Kubio - the kickstart

Find out how you can use Kubio for designing the website you envision.

Contact form block

No website should miss having a contact form. It’s an effective way to be in touch with prospects, customers, and others. Now, forms are not native to WordPress. This is why you need to use a form plugin. Our recommendations are: Contact Form 7, Forminator, and WPForms

Before using the contact form block, you will need to create a form with one of these plugins. Next, you can drag the contact form block to the section you want on your page, or add the block from any “+” sign on your canvas.

Contact form block: basic edits

When you select the contact form block, you will see a toolbar showing up on top of it, with several basic editing options. In a previous chapter, we explained the common editing options for all blocks. In the case of the contact form block, here are the ones that apply: positioning, duplicate, insert before, insert after, copy style, paste style, paste style and link, and remove block. The copy and paste styling options are available with the PRO plans.

contact form block basic edits

Now, the contact form block can recognize any forms you’ve built, but you can also paste a custom shortcode.

Contact form block: customizations with the Kubio block editing panel 

The moment you select any block, a block editing panel will open up on the right-hand side. It always has three options: content, style, and advanced. The possibilities inside vary from block to block. Let’s look at what distinguishes the contact form block from the rest of the blocks.

Content
contact form block content edtis

At the “Content” level you can:

  • Add forms.
  • Align horizontally the form elements.
  • Choose to use the plugin’s style.
Style

If you choose to go with a different style than the one in your form plugin, you can do this inside the “Style” and “Advanced” options. 

A form is made of:

  • A form container
  • Fields
  • Labels
  • Submit buttons
  • Notices

Inside “Style” you can make custom edits to all the above. Let’s take them one by one:

Form container edits: background color and padding.

contact form styling - form background and color

Label edits: text color, typography, and text alignment.

labels edits for the contact form block

Field edits: you can style the fields in the normal, hover, or focus states. You can customize text, background and border colors, typography,  margins, and paddings.

contact forms field styling

Button edits are allowed for the normal and hover states. You can customize text, background and border colors, typography,  margins, paddings, box shadow, and button alignment.
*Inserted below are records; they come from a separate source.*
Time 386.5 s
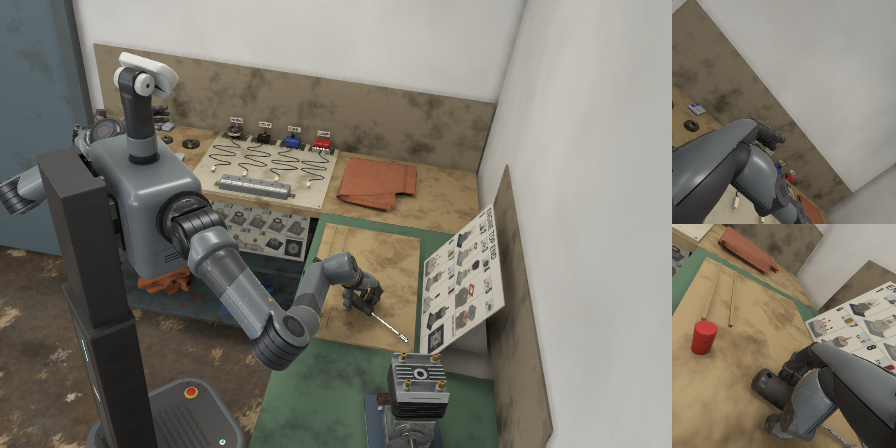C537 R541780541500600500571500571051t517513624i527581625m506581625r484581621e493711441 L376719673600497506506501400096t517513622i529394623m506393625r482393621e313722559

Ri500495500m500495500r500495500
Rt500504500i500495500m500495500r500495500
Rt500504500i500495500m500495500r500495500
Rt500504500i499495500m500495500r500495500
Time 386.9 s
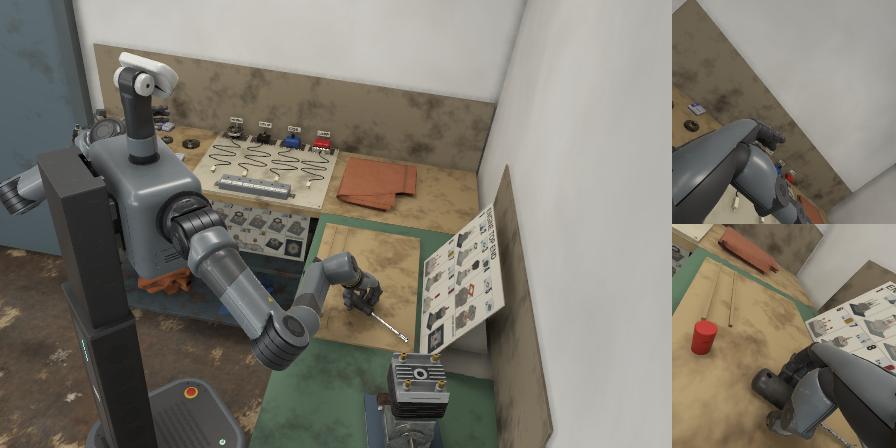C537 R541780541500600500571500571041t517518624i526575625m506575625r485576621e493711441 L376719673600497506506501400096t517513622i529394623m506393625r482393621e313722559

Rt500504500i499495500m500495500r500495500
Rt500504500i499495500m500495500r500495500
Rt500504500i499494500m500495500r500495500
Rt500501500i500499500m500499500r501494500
contact form submit button edits

Notice edits: when the user fills in the form fields, you can guide him with notices. Also, the moment a form gets submitted, you can notify the user that the submission was successful or had errors. This is why we have defined three types of notices: info, error, and success. By default, the info notices have a yellow background color, the errors are red, while the success messages are on a green background. We suggest that they stay like this because it’s a pattern recognizable across all websites.

Now, here are the other customization options available: typography color, border color, typography, margin, and padding.

Notice edits for the contact form block
Advanced

At this level, you can make edits for the normal and hover states across the:

  • Form container,
  • Labels,
  • Fields,
  • Submit button,
  • Error notice,
  • Info notice,
  • Success notice.

All the below customizations are available for all of the above:

  • Background. Here you can make adjustments to background color and type.
  • Spacing. Here you can set up the margins and paddings for the contact form block items.
  • Border and shadows. Here you can add borders with a different color, radius and thickness to your block. Also, you can add box shadows. You have full control over the position, blur, spread, and color of the box shadow.
  • Typography. You can set up a different font family, font size, and weight for the text. You can add decorations to text, set up capitalization, and adjust line height and letter spacing. When you select the “default” option you’ll be taken to the General Settings, where you can change defaults (color scheme, typography, etc.).
  • Responsive. Here you can decide whether the block will show or not on desktop, tablet, or mobile.
  • Miscellaneous. At this level, you can set up the z-index of your block (vertically order the elements that overlap), set up if the element overflows or not (displaying the content of the block flowing out of its container into the surrounding area), add HTML anchors and CSS classes.